Die ersten zwei Schnitte waren zwei Phasen, wobei die feste Phase
als Phenol analysiert wurde. Die letzten zwei Schnitte waren ebenfalls
zwei Phasen, wobei die feste Phase als tert-Butylphenol analysiert
wurde. Dieses Beispiel zeigt, daß das Phenol zusammen mit einem
Teil der organischen Lösungsmittelmischung rückgeführt werden
kann und daß tert-Butylphenol durch
Steuerung der Destillationstemperatur im Produkt gehalten werden
kann. Nach Analyse enthielt das resultierende Produkt etwa 50% des
gewünschten
Produktes nach IR-Spektroskopie und Protonen-NMR.
-
Beispiel 2
-
Zu
einem 1-Liter-Kolben, ausgestattet mit einem Thermometer, Rührer und
Stickstoffauslaß,
wurden 300 g INDOPOL® H-100HR (Molekulargewicht 916),
56,4 g Phenol, 118,8 g Paraffin (EXXPAR 252) und 60 g vorgetrockneter
Amberlyst 15 eingebracht. Die Mischung wurde für sieben Stunden auf 55°C erhitzt.
Die Reaktionslösung
wurde filtriert. Die resultierende Lösung wurde dann bei bis zu
150°C und
etwa 45 mmHg Druck destilliert, um das Lösungsmittel und nicht-umgesetztes
Phenol zu entfernen. Nach Analyse enthielt das resultierende Produkt,
nachdem kein Überkopfprodukt
mehr gesammelt wurde, etwa 75% des gewünschten Produktes. Wieder zeigte
die Destillation, wie in Beispiel 1 oben ebenfalls gezeigt, daß Phenol
und tert-Butylphenol
in getrennten Fraktionen gesammelt wurden.
-
Beispiel 3
-
Zu
einem 5-Liter-Kolben, ausgestattet mit einem Thermometer, Rührer und
Stickstoffauslaß,
wurden 1380 g Ultravis® 1000 (Molekulargewicht
970), 260 g Phenol, 1000 g Paraffin (EXXPAR 252) und 275 g vorgetrockneter
Amberlyst 15 eingebracht. Die Mischung wurde für sieben Stunden auf 55°C erhitzt und
zeigte, nach Analyse durch IR-Spektroskopie, ein
gewünschtes
Umsatzniveau. Die flüssige
Schicht wurde in einen anderen Kolben dekantiert, um Phenol-Entfernung
zu durchlaufen. Die Lösung
wurde bei 50 mmHg Druck destilliert. Etwa 560 g Phenol-Paraffin-Lösung wurden
entfernt.
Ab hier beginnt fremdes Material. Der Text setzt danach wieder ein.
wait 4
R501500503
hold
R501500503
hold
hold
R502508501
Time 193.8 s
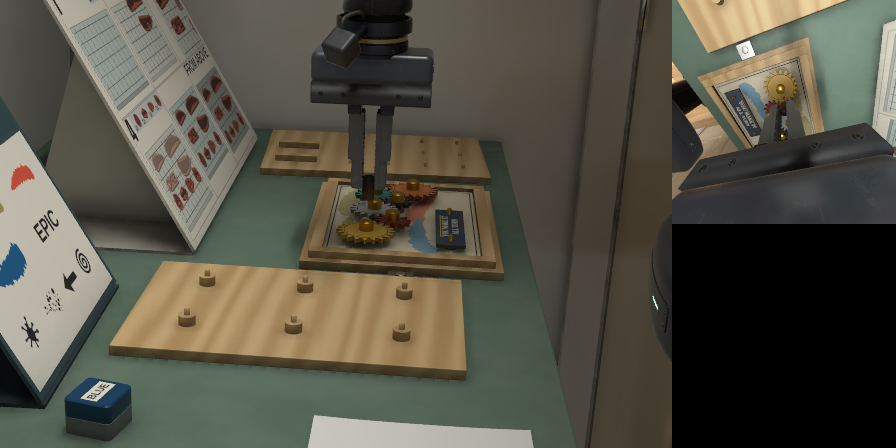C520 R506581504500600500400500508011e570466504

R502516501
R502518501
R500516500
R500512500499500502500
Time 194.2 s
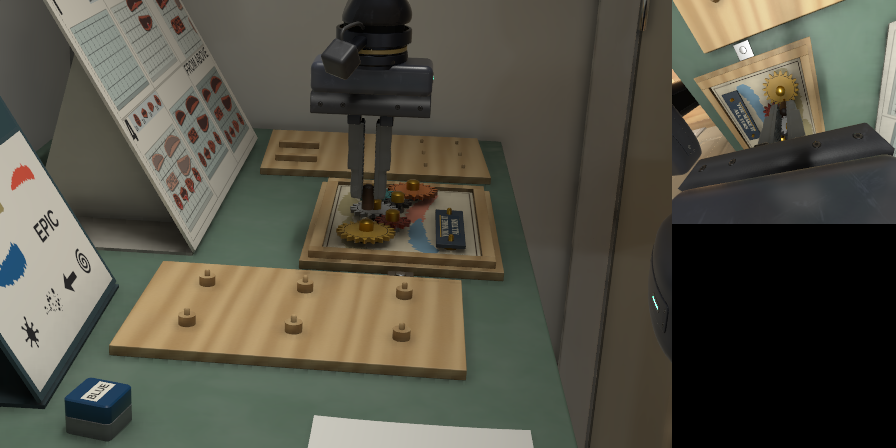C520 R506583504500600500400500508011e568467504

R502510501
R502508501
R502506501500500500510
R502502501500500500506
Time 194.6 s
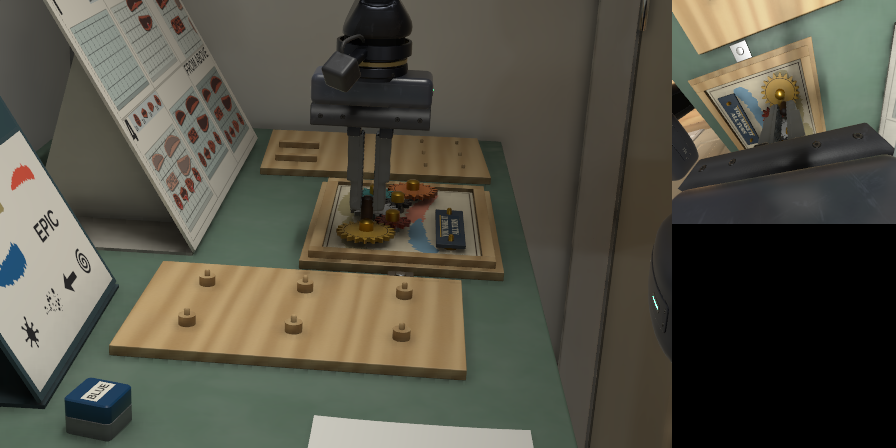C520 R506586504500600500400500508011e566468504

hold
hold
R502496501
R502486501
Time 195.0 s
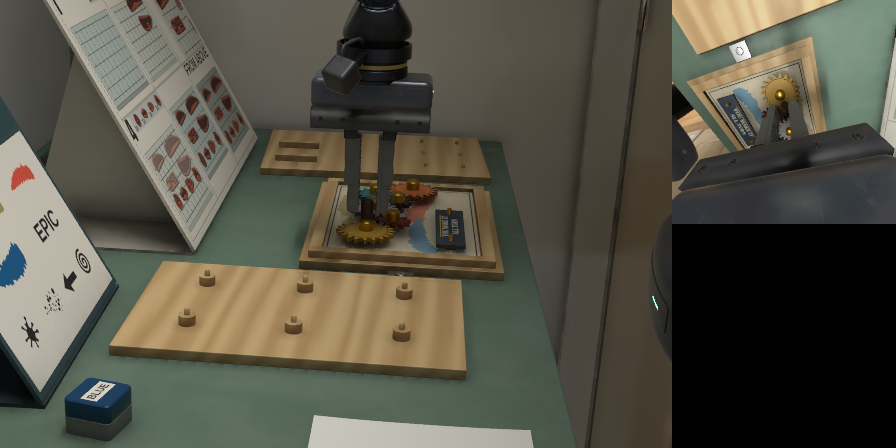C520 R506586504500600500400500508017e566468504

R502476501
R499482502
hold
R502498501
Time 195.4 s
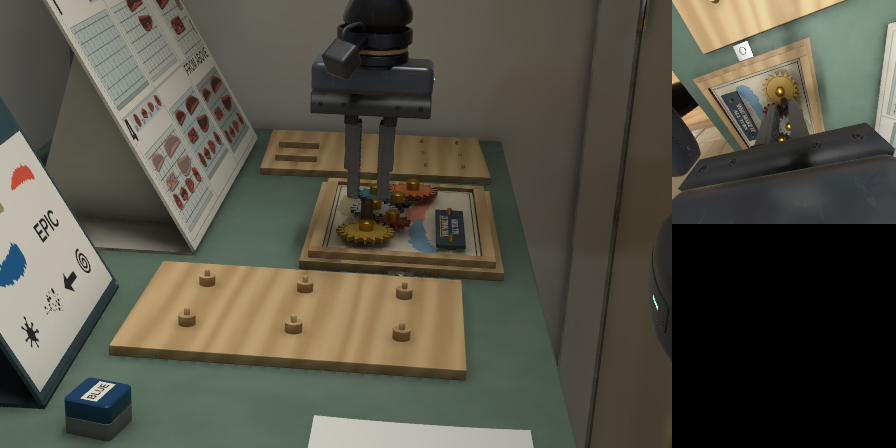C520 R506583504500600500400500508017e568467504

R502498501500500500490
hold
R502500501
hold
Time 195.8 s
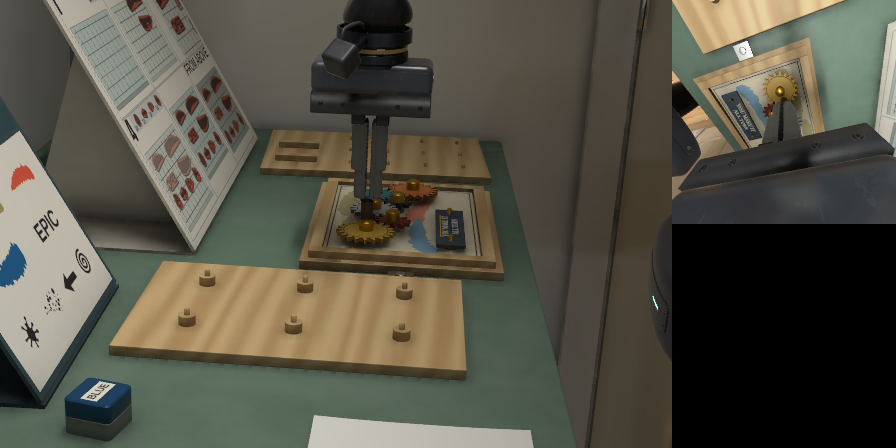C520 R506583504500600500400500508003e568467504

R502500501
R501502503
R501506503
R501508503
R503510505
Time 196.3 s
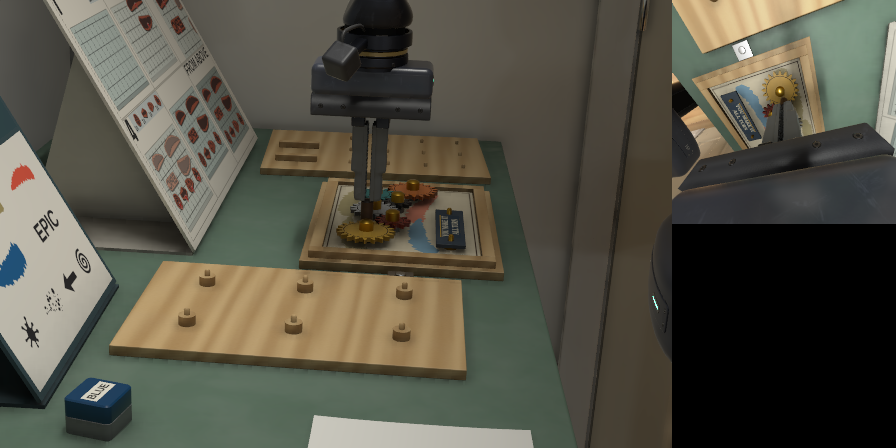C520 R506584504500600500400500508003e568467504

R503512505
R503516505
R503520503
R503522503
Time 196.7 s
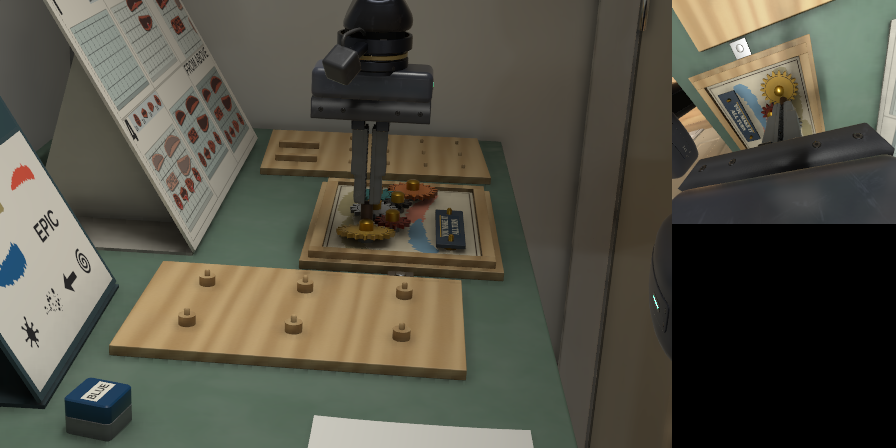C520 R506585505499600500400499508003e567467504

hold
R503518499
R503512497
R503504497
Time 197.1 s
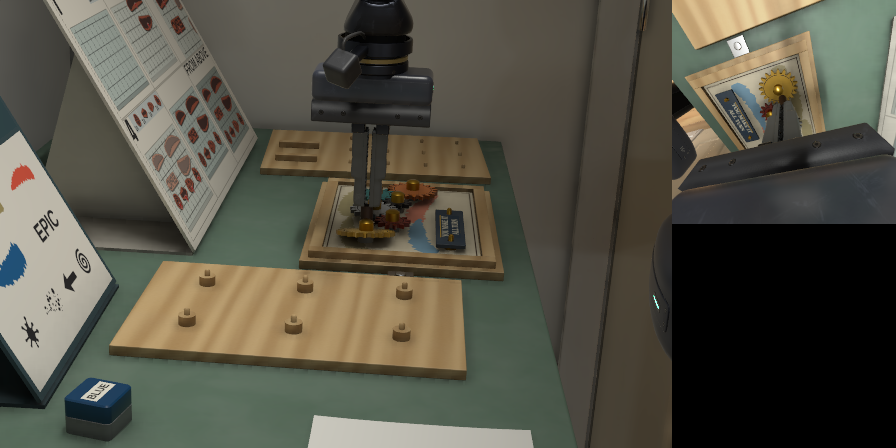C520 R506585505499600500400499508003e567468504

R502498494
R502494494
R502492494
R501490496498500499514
Nach Analyse enthielt das resultierende Produkt etwa 25%
Paraffin und 56% des gewünschten
Produktes.
-
Beispiel 4
-
Zu
dem Kolben, der Katalysatorschicht aus Beispiel 3 enthielt, wurden
1380 g Ultravis 1000, 260 g Phenol und 1000 g Paraffin (EXXPAR 252)
zugegeben. Die Mischung wurde für
sieben Stunden auf 55°C
erhitzt und zeigte nach Analyse ein gewünschtes Umsatzniveau. Die flüssige Schicht
wurde in einen anderen Kolben dekantiert, um Phenol-Entfernung zu
durchlaufen. Die Lösung
wurde bei 50 mmHg Druck destilliert. Etwa 710 g Phenol-Paraffin-Lösung wurden
entfernt. Nach Analyse enthielt das resultierende Produkt etwa 23%
Paraffin und 58% des gewünschten
Produktes.
-
Beispiel 5
-
Die
Vorgehensweise von Beispiel 4 wurde befolgt, mit der Ausnahme, daß es die
Katalysator-Fortsetzung von Beispiel 4 statt von Beispiel 3 ist. Nach
Analyse enthielt das resultierende Produkt etwa 28% Paraffin und
54% des gewünschten
Produktes. Das Ergebnis dieses Beispiels zeigt, daß keine
offensichtliche Katalysator-Desaktivierung eintrat, nachdem der
Katalysator verwendet worden war.
-
Obgleich
die Erfindung an verschiedene Modifikationen und alternative Formen
anpaßbar
sein kann, sind spezifische Ausführungsformen
hierin beispielhaft dargestellt und beschrieben worden. Man sollte
jedoch verstehen, daß die
Erfindung nicht so gedacht ist, daß sie auf die bestimmten offenbarten Formen
beschränkt
ist. Statt dessen soll die Erfindung alle Modifikationen, Äquivalente
und Alternativen abdecken, die in den Geist und Schutzumfang der
Erfindung fallen, wie definiert durch die beigefügten Ansprüche. Überdies können die verschiedenen Aspekte
der offenbarten Zusammensetzung und Verfahren in verschiedenen Kombinationen
und/oder unabhängig
eingesetzt werden. Somit ist die Erfindung nicht auf nur diese hierin
gezeigten Kombinationen beschränkt,
sondern kann statt dessen weitere Kombinationen einschließen.